The small group meets six times. Each year, I use attendance data to form the group and include it as part of my ASCA National Model Plan for the school year. For the past two years, I’ve worked with third graders. The selected students usually have 15+ absences from the previous school year.
During our first session, the students brainstorm reasons why school attendance matters. This year, I had them brainstorm on their own sheets first. I used discussion cards to help students who couldn’t think of enough ideas for their sheets. While we discussed the different ideas, they were free to add them to their own lists. We concluded by filling in the bubble chart together.
For the second session, the students made a foldable. Inside, they wrote about Responsible Routines. After assembling the foldable with the labels, they wrote under each flap giving responsible routines for the morning, after school and at night. This includes routines such as waking up on time to get to school, having everything ready for the next day the night before and going to bed at a decent hour.
When we met for the third session, the students watched two videos about the importance of school attendance. One video is an attendance rap and the other shows the staff at a school, along with students, talking about different reasons why it’s important to attend school regularly. While watching, they write points from the videos that stand out to them. Afterwards, the group members share their notes. Next, we begin making a fortune teller using information shared by the group along with the brainstorming sheets from the first session.
Our fourth session involves finishing the fortune tellers and completing the “Set the Scene” activity. “Set the Scene” allows us to discuss the path from good attendance in school to a career. The students cut out, sequence and glue six strips in order and illustrate each on the filmstrip sheet.
During the fifth session, we play an attendance board game. This game includes questions about the information from the first four sessions. If there are any activities that students need to finish from previous meetings, time is allowed during this session.
When we meet for our final session, we play Roll and Respond. Students roll a die and respond to sentence starters about attendance. Before leaving, they complete an exit ticket which reflects what they’ve learned during the small group. They take all of their completed activities with them to share with their teachers and families.

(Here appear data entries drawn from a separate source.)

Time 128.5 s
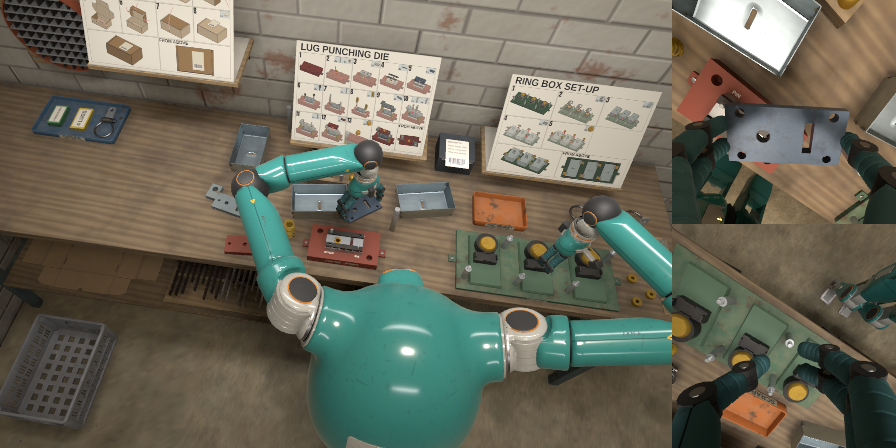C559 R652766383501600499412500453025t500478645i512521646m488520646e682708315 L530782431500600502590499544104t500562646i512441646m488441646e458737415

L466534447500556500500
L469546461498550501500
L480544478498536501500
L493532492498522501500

After we have completed the small group, I continue to keep up with the attendance patterns of each of the students when I meet monthly with the attendance committee at my school. I will also meet again with the students to review what was learned in our small group. Individual sessions are held with students who continue to have attendance concerns. The good news: This year’s attendance data for the group is looking good and is much better than what they ended the school year with last year!